Chris Yakymchuk has made significant contributions to understanding accessory mineral behaviour in high-temperature (T) metamorphic rocks. His work has enabled metamorphic petrologists to effectively apply accessory mineral petrochronology to migmatites, leading to an enhanced understanding of crustal melting. Many previous studies have targeted garnet (gt) bearing rocks, as the strong partitioning of HREE+Y into gt allows the trace element (TE) chemistry of dateable accessory minerals to monitor the growth or consumption of peritectic gt. As such, gt-absent rocks from high-T metamorphic terranes have often been overlooked for petrochronology.

Here, we present a petrochronological study on a gt-absent cordierite (crd) migmatite from the Nanga Parbat Massif (NPM). Phase equilibria modelling, Ti in biotite thermometry, and preserved mineral textures constrain a P-T path characterized by initial peritectic crd growth due to biotite breakdown melting at 720 °C, 0.4 GPa, followed by simultaneous decompression and cooling to the solidus, resulting in partial crd breakdown and melt crystallization. Despite the absence of gt in the rock and any evidence for the earlier stability of gt, monazite (mnz) U-Th-Pb and TE data show that nearly all of the mnz chemical variance is accounted for by changes in HREE+Y. Mnz initially grew at ~10 Ma with low HREE+Y, followed by a systematic increase in HREE+Y until ~2 Ma. REE patterns of early mnz show strong HREE depletion, with an atypical inflection of REE slope between Tm and Lu.
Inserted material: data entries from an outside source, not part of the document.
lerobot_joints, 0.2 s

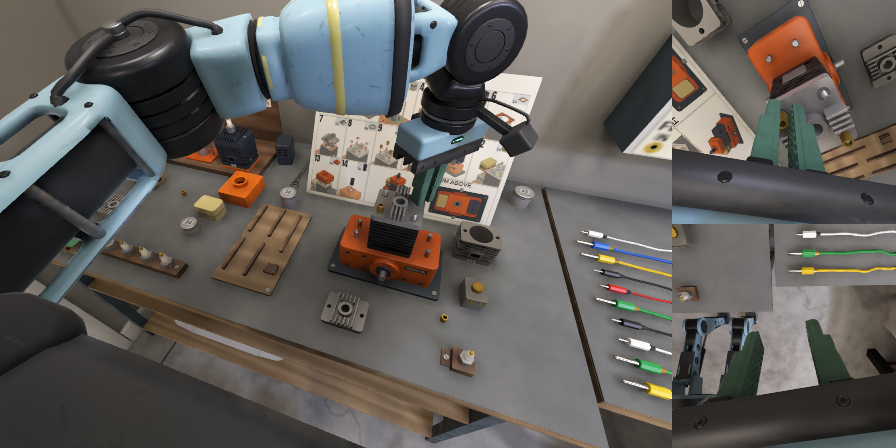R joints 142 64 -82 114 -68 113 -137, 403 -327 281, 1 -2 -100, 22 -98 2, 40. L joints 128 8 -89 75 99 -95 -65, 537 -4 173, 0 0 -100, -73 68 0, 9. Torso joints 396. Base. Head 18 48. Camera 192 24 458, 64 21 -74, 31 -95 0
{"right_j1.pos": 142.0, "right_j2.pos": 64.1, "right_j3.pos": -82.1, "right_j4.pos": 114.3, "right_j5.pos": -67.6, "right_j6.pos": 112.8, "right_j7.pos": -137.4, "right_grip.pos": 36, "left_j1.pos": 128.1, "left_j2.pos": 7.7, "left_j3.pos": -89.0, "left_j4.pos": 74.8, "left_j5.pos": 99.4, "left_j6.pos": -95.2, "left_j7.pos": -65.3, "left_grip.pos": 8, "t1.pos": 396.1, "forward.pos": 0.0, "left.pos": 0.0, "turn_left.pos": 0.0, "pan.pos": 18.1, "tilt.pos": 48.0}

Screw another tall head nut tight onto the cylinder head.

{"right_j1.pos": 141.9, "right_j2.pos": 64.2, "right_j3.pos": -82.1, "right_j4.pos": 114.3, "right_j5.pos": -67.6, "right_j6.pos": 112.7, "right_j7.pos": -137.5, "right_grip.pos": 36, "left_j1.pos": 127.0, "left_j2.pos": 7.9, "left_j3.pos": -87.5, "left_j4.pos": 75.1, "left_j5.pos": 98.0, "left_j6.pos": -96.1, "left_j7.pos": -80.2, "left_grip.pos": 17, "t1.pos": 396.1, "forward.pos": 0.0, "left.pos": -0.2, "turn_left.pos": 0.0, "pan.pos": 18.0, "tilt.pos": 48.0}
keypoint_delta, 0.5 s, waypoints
Existing mineral/melt TE partitioning data suggest crd may fractionate HREE in the absence of gt, and that Tm and Yb are less compatible in crd than Er and Lu. HREE fractionation by crd may thus explain the atypical REE slope between Tm and Lu in mnz, and we interpret systematic temporal changes of HREE in mnz to track: 1) peritectic crd growth at 10 Ma and 2) progressive crd breakdown and concomitant melt crystallization during cooling and crossing of the solidus at 2 Ma, consistent with systematic trends in U, Th/U, and Eu/Eu*.

These data show that mnz can be used to date gt-absent reactions involving crd. When compared to P-T-t paths of other samples from the NPM, this rock records a distinctly older and lower-P melting history, suggesting disparate P-T-t paths and differential mass transport within the core of the NPM.